Here are the few steps to get started with the SQL Server 2022 version using a Docker container image for SQL Server 2022 on Linux:

  1. Download and Install Docker Desktop in your laptop. Get started with Docker Desktop here.
  2. Once you’re set up with Docker, the next step is the installation of container. For this example, I’m using the Linux version. Open Power Shell and enter the following docker command:

    docker run -e "ACCEPT_EULA=Y" -e "SA_PASSWORD=MySuperSecureSAPassword" -p 1433:1433 -v 'c:\docker\sql2022:/var/opt/mssql/data' -d mcr.microsoft.com/mssql/server:2022-latest

    That’s pretty much intuitive so I am not going to explain the parameters. The -p parameter (1433:1433) is there so I can access the SQL Server instance in the container via the SSMS installed in my laptop.

    At this point, you now have a container running a SQL Server 2022 instance (Click on the Play button if the container is not running).

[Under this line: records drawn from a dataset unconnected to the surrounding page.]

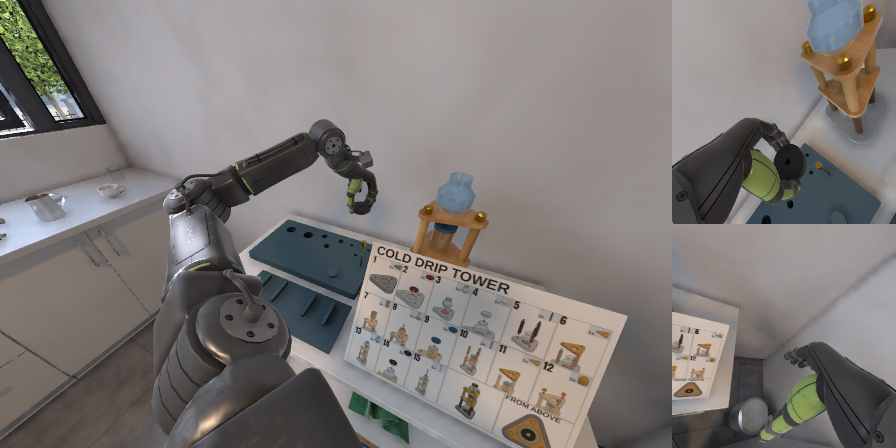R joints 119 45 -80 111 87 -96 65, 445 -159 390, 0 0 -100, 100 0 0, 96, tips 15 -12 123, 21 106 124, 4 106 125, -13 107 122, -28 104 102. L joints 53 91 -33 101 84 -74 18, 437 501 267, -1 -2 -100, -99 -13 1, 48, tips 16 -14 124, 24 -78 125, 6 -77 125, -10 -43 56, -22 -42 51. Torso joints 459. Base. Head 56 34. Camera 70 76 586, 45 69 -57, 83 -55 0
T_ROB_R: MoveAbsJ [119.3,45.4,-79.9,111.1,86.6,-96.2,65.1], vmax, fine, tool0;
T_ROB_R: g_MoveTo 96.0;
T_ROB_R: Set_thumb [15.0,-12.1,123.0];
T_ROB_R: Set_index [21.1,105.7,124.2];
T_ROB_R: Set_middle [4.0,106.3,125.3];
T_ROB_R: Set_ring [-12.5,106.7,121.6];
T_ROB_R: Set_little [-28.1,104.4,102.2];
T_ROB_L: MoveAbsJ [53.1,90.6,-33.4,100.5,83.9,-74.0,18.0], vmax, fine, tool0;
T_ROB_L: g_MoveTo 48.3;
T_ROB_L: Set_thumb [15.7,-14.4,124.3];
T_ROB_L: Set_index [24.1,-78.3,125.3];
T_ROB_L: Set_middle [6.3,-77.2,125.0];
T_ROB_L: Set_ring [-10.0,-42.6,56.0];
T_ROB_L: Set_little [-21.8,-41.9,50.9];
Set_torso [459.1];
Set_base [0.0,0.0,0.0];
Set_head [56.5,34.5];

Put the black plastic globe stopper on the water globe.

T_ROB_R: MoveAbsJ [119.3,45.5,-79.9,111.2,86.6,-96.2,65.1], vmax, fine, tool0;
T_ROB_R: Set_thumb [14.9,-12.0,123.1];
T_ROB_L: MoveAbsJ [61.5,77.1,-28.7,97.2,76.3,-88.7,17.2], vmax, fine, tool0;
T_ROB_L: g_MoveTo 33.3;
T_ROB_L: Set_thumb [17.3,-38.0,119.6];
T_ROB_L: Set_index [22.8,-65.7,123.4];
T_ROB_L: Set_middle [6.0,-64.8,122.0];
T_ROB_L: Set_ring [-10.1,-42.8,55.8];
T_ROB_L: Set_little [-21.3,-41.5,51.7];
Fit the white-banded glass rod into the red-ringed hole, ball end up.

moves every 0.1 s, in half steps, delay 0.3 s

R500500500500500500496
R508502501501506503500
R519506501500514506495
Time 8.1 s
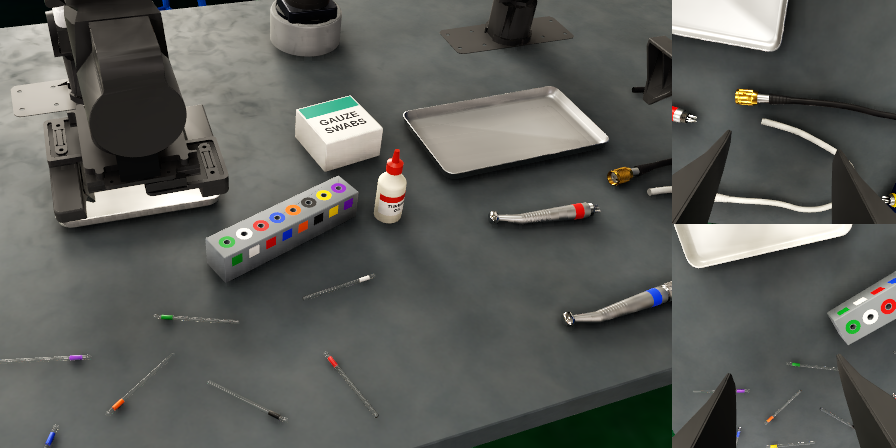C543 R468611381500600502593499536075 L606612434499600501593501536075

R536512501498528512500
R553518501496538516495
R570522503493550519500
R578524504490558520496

    Note: Docker logs says, “This is an evaluation version.  There are [163] days left in the evaluation period.”

    Docker creates their containers with funny names (I got “fervent_almeida” in this case), to change that you can simply rename it by:

    docker rename <Container> <New Name>
    docker rename fervent_almeida SQL2022

    SQL Server 2022 Linux Container
  3. Start the container. Now, you can connect to the SQL Server 2022 instance in the Docker Container like this:

    Connect to SQL Server 2022 Docker Container via SSMS

    And, we are connected…well, I was able to connect after 3 cycles of starting the container. For some reason, the container kept stopping. Then after the 4th cycle, the container status stabilized.

    SSMS SQL Server 2022 Docker Image
  4. The SQL Server 2022 instance is unusable without a full-fledged database of course. Download a copy of WideWorldImporters-Standard.bak here. I downloaded the backup file to C:\temp.

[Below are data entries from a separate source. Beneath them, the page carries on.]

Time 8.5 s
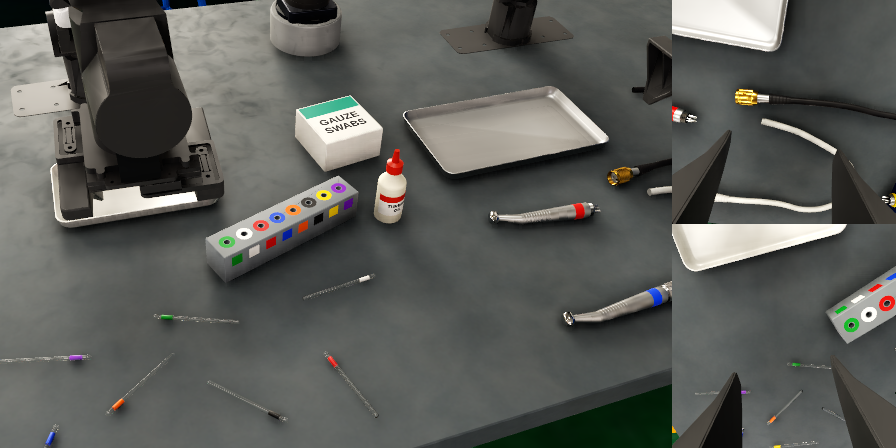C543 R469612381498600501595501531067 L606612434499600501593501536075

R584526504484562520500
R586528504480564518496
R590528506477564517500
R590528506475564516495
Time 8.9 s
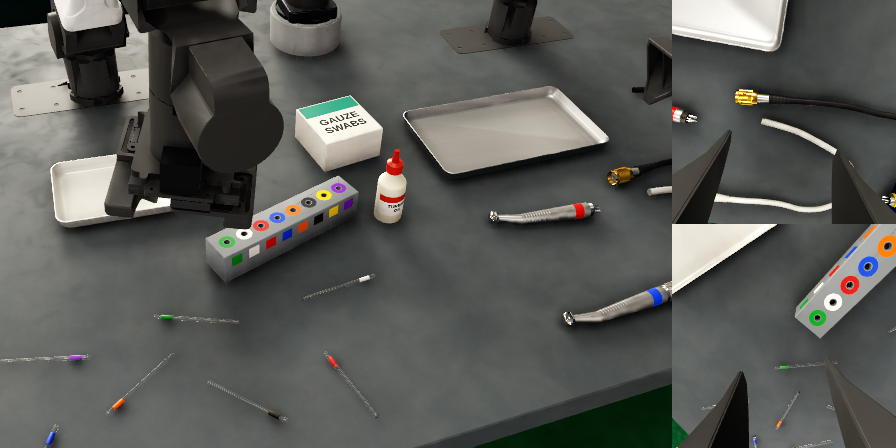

    Note: I couldn’t make the WideWorldImporters-FULL.bak work. The RESTORE was barfing on the filestream file, and I just gave up and went with the standard backup which worked. Another thing is that you can only raise the compatibility level of the database from the standard backup file up to 2019.

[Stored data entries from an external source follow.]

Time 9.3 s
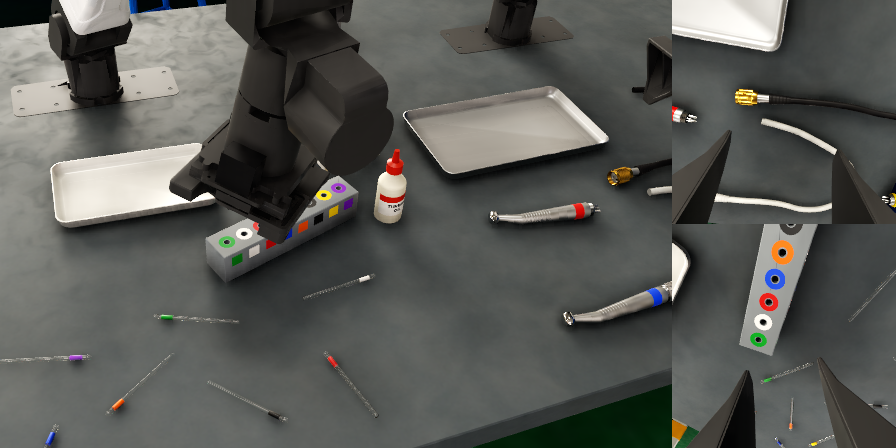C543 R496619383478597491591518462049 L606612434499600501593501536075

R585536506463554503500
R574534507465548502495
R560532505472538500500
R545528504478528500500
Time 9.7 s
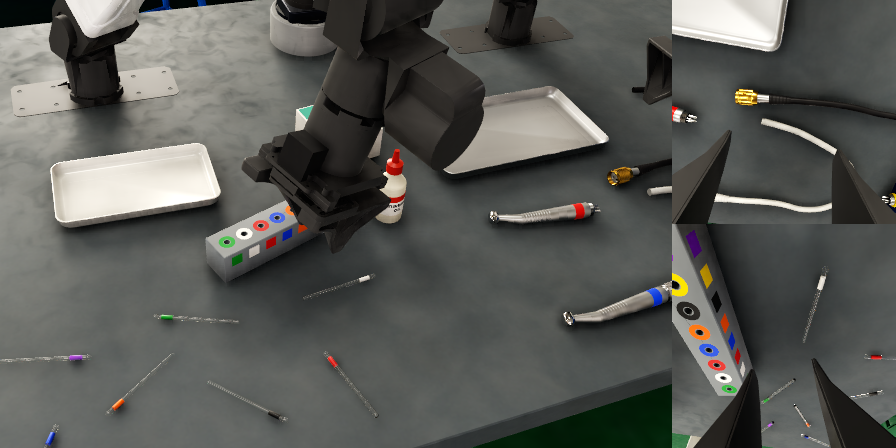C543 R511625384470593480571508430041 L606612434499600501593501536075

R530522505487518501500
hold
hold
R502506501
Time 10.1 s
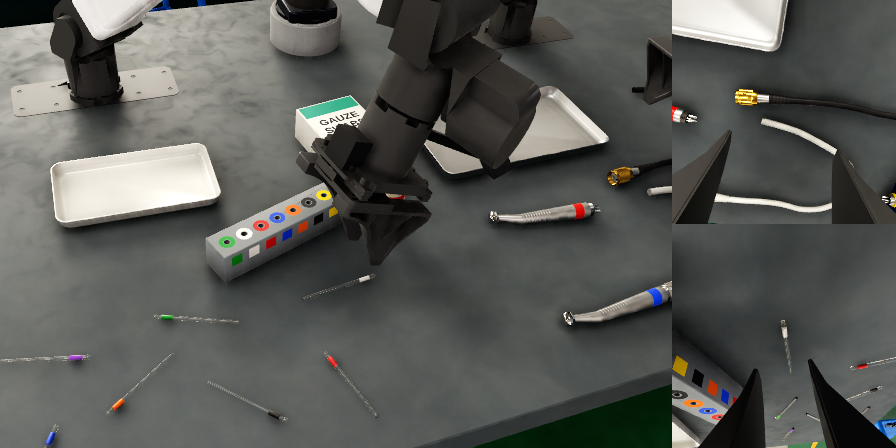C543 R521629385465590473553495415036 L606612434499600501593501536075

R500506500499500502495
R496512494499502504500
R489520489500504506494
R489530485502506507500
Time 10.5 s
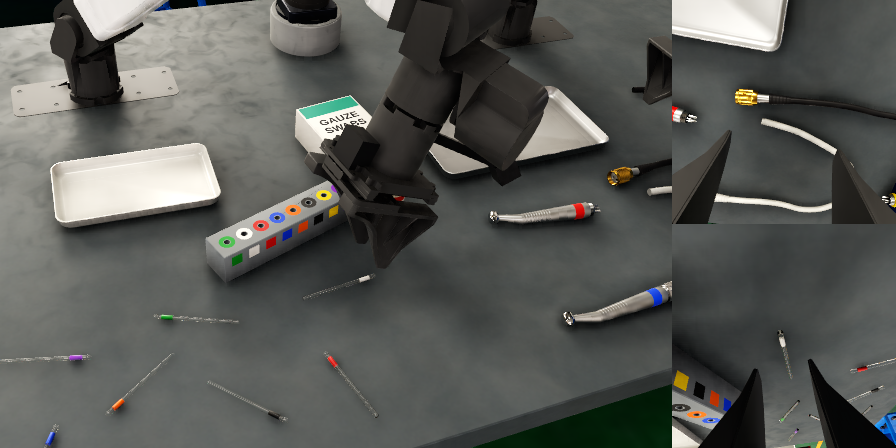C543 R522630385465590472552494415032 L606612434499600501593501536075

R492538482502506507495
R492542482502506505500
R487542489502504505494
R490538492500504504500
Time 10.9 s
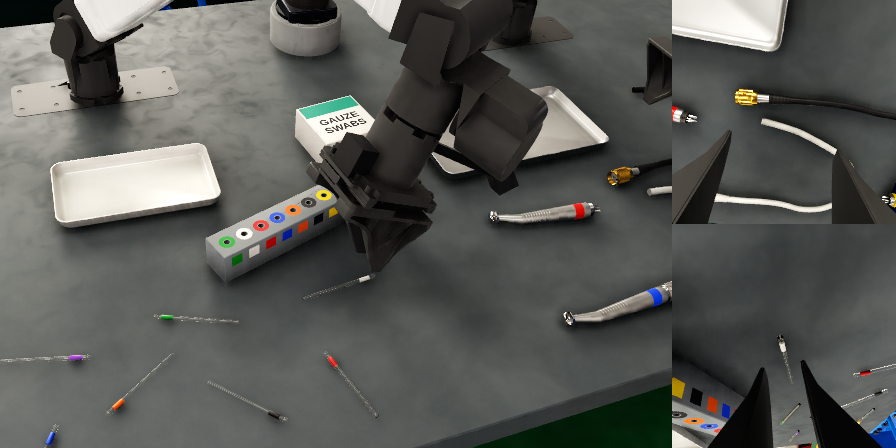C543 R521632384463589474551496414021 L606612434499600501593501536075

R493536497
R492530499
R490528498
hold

    Create a backup directory in the SQL Server Container.

    docker exec -it SQL2022 mkdir /var/opt/mssql/backups

    Now copy the backup file from the local C:\temp to the backup folder in the container:

    docker cp C:\temp\WideWorldImporters-Standard.bak SQL2022:/var/opt/mssql/backups

    List the logical name of the data file, just so you know how to call them:

    docker exec -it SQL2022 /opt/mssql-tools/bin/sqlcmd -S localhost -U SA -P "MySuperSecurePassword" -Q "RESTORE FILELISTONLY FROM DISK = '/var/opt/mssql/backup/WideWorldImporters-Standard.bak'"
  5. Restore the WideWorldsImporters-Standard.bak. You may notice that I have added the REPLACE command. This was because the RESTORE was barfing about the system not finding the file specified.

    NOTE: As a workaround, after the first failed RESTORE, “touch” the files so that they have a modification time. You can then replace them later in the RESTORE command. (And I don’t know why this works, so don’t ask me why)

    Ref: Stackoverflow

    Touch the files like this:

    docker exec SQL2022 touch /var/opt/mssql/data/WideWorldImporters.mdf
    docker exec SQL2022 touch /var/opt/mssql/data/WideWorldImporters_userdata.ndf
    docker exec SQL2022 touch /var/opt/mssql/data/WideWorldImporters.ldf


    You can then RESTORE WITH REPLACE like this:

    docker exec -it SQL2022 /opt/mssql-tools/bin/sqlcmd -S localhost -U SA -P "MySuperSecurePassword" -Q "RESTORE DATABASE WideWorldImporters FROM DISK = '/var/opt/mssql/backups/WideWorldImporters-Standard.bak' WITH MOVE 'WWI_Primary' TO '/var/opt/mssql/data/WideWorldImporters.mdf', MOVE 'WWI_UserData' TO '/var/opt/mssql/data/WideWorldImporters_userdata.ndf', MOVE 'WWI_Log' TO '/var/opt/mssql/data/WideWorldImporters.ldf', REPLACE"

    And, there you go…

    SQL Server 2022 SSMS Docker Container Linux Image


Disclaimer: This test is performed in my own personal laptop. No company laptop is involved in any way. This blog is provided “as is” without warranty of any kind.